October 18, 2021
SHABBOS GOY MADE GOOD:
Colin Powell's early life was steeped in Jewish culture and Yiddish. It stayed with him. (Jacob Kornbluh and Lauren Markoe, October 18, 2021, Tablet)
Melvin Klein's family had Powell over every week to watch Milton Berle and Molly Goldberg on one of the first televisions in the neighborhood. Powell's sister's "closest" chums were the Teitelbaum sisters. He earned a quarter every Shabbat to turn off the lights at an Orthodox synagogue. And Jay Sickser, the Jewish owner of Sickser's -- "Everything For The Baby" store -- gave Powell a job when he was 14. (Powell's father also worked at Jewish businesses, including Ginsburg's in the garment district, where he rose to become foreman of the shipping department.)The future general worked at Sickser's until he was a sophomore year in college, and learned a considerable amount of Yiddish there, which he enjoyed sprinkling into his conversations with Jews and even the prime minister of Israel. "Men kent reden Yiddish" he told an astounded Yitzhak Shamir, then Israeli prime minister, ahead of the first Gulf War in 1991. "We can speak Yiddish." [...]"Let me put to rest this rumor as to whether or not I speak Yiddish," Powell said in a speech at the American Israel Public Affairs Committee conference in Washington in 1991. "I really do not speak Yiddish, maybe a bissel (a little), who knows?"It was more than a bissel." In "My American Journey," Powell -- called "Collie" by Sickser -- relates that he had picked up enough Yiddish so that when couples were speaking to each other on the store's second floor about how much they might be willing to spend on a stroller or crib, he understood.

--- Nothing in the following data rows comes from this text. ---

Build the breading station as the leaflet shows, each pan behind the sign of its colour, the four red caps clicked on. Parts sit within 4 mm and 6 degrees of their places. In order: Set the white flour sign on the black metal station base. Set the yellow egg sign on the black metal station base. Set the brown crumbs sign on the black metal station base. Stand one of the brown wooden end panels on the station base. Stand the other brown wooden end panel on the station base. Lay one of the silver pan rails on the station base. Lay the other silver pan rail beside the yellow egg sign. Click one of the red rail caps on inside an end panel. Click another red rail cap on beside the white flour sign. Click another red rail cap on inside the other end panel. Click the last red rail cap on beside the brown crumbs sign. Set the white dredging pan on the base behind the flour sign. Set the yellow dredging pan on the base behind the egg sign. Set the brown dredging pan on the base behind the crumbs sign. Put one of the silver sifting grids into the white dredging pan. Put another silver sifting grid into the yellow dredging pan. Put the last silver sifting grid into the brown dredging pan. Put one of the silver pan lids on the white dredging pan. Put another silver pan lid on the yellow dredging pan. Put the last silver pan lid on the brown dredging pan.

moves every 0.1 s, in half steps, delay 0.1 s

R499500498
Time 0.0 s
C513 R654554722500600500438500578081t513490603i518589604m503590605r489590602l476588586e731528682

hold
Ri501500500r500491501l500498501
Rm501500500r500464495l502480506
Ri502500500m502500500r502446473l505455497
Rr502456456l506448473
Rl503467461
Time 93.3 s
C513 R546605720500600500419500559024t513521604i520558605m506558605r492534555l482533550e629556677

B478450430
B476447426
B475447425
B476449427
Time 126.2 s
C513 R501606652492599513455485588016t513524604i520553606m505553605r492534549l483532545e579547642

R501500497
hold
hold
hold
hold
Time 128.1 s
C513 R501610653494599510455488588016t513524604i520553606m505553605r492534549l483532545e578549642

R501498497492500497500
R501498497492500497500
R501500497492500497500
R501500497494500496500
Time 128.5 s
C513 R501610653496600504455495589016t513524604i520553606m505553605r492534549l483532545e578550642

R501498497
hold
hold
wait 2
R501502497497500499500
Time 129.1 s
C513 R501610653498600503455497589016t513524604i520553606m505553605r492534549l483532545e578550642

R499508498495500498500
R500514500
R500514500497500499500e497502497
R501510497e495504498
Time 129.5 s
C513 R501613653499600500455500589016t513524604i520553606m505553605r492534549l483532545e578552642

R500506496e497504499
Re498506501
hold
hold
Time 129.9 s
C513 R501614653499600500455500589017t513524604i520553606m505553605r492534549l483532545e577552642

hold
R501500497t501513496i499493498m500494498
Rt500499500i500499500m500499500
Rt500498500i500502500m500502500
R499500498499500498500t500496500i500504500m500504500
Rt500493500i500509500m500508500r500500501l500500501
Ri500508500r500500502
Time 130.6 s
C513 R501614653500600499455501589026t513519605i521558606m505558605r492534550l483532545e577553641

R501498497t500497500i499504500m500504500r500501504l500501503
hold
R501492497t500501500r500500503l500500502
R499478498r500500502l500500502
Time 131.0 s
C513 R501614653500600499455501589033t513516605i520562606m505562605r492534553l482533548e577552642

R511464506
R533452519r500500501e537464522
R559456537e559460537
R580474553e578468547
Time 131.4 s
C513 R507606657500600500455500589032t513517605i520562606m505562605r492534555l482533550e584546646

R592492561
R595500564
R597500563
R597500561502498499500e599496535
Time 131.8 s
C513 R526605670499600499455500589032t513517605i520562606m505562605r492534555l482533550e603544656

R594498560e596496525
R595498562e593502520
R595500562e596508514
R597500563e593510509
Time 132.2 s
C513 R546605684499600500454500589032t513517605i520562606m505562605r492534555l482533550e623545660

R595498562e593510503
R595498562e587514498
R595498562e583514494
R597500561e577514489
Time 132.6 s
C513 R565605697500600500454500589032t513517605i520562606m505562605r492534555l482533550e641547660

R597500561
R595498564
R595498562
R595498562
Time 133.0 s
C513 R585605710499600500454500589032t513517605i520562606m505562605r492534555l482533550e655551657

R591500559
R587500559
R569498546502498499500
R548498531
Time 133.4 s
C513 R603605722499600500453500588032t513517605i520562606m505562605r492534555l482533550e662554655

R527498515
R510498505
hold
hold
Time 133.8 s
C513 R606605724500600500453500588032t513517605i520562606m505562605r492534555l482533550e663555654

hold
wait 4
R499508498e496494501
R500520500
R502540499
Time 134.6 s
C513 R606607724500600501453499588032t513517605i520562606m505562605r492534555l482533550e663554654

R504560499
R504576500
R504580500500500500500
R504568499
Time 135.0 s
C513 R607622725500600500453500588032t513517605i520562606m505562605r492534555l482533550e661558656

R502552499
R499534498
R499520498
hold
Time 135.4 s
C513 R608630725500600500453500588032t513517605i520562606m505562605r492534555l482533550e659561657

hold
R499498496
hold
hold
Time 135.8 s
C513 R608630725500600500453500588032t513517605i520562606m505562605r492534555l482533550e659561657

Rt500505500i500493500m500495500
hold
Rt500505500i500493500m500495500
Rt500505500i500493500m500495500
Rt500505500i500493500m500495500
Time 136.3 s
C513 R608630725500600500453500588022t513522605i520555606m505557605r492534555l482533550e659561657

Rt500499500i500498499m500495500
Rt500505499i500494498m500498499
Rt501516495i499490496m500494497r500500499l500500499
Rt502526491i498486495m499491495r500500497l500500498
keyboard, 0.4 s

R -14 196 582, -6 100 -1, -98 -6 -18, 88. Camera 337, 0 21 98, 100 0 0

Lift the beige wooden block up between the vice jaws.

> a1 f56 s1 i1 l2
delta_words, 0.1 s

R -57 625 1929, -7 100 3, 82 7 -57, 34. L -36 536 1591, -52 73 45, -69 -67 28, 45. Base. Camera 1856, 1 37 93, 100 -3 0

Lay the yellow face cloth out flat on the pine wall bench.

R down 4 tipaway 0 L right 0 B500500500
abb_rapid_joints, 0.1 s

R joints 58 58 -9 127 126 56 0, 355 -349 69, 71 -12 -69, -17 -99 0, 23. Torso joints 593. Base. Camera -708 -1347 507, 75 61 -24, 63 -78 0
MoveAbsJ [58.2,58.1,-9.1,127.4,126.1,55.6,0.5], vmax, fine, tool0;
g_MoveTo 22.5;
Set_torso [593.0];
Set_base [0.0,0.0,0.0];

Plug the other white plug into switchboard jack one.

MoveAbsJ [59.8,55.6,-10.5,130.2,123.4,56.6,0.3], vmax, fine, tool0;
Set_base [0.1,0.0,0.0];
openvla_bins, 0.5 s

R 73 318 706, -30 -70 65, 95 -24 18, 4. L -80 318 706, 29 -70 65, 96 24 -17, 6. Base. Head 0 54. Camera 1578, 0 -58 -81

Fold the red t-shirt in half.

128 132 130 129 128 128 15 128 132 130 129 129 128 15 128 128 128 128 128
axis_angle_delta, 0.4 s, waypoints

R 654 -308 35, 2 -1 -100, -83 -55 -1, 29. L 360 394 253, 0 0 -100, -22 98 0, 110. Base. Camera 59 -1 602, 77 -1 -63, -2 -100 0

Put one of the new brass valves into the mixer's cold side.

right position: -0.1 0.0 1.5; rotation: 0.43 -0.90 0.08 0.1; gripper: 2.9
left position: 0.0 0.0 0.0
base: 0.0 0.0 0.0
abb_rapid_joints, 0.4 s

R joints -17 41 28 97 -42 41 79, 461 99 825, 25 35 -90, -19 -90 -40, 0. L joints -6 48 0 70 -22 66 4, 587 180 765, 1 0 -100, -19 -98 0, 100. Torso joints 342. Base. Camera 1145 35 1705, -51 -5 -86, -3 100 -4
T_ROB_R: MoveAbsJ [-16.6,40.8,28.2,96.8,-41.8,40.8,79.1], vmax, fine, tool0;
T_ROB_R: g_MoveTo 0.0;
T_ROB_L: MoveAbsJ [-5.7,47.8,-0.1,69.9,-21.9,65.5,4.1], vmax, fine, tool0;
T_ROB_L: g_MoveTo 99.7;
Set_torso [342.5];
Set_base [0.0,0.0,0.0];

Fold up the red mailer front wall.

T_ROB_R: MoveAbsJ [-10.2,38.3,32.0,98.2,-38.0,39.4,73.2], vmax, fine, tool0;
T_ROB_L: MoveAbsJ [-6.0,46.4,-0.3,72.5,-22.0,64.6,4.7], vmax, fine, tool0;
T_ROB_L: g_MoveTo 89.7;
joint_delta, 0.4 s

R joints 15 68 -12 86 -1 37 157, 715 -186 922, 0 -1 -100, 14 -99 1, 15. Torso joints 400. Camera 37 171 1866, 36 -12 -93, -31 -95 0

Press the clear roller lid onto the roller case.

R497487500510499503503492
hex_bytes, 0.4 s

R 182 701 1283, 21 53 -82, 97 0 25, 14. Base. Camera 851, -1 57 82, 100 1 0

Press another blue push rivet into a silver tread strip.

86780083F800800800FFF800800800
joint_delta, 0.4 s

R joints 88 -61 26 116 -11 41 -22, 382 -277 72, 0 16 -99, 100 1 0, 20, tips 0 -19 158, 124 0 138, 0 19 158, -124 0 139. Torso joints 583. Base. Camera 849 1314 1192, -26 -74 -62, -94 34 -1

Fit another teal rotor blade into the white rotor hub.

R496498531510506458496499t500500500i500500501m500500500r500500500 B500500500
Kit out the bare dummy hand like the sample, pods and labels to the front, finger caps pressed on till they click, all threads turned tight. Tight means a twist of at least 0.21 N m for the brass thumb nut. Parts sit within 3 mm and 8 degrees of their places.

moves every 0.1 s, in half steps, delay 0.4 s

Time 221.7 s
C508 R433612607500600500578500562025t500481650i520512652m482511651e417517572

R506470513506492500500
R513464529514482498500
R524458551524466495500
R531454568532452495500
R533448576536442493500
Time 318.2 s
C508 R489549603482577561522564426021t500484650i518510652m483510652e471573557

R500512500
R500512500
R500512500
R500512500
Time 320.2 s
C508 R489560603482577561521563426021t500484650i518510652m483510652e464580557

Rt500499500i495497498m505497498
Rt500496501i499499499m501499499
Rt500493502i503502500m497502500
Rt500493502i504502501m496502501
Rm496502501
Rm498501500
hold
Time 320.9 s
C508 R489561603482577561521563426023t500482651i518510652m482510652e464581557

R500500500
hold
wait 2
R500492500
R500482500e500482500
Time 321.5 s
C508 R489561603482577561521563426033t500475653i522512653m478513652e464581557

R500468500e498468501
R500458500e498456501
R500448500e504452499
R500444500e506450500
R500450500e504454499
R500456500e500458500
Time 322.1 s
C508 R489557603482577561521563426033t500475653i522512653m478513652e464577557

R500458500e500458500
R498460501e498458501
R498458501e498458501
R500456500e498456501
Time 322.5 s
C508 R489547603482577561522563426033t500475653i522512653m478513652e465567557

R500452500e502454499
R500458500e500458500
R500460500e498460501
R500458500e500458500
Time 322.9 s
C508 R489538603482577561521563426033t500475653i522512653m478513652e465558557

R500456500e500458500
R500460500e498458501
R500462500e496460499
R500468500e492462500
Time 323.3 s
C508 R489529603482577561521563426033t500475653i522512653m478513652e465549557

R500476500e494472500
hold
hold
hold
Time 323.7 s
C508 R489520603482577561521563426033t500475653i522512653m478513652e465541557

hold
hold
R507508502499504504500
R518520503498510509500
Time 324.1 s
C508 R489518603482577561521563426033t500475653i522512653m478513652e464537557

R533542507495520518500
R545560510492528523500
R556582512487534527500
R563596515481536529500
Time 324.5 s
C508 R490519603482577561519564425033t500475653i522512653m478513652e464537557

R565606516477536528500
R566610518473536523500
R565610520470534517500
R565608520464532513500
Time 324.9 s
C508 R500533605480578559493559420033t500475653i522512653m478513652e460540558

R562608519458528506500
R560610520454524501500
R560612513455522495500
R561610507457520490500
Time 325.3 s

But he didn't always let on."This shwarz klabe what did he understand?" Powell wrote, using the Yiddish phrase for "black boy," a term now considered pejorative."I'd excuse myself and report to Mr. S., who would come up, armed with my intelligence, and close the deal."In 1992, Powell recalled, at a Hanukkah dinner at Yeshiva University, that Sickser's would give him a "gezunten keppel", a blessing head, and mimed a slap."To keep me straight," Powell explained.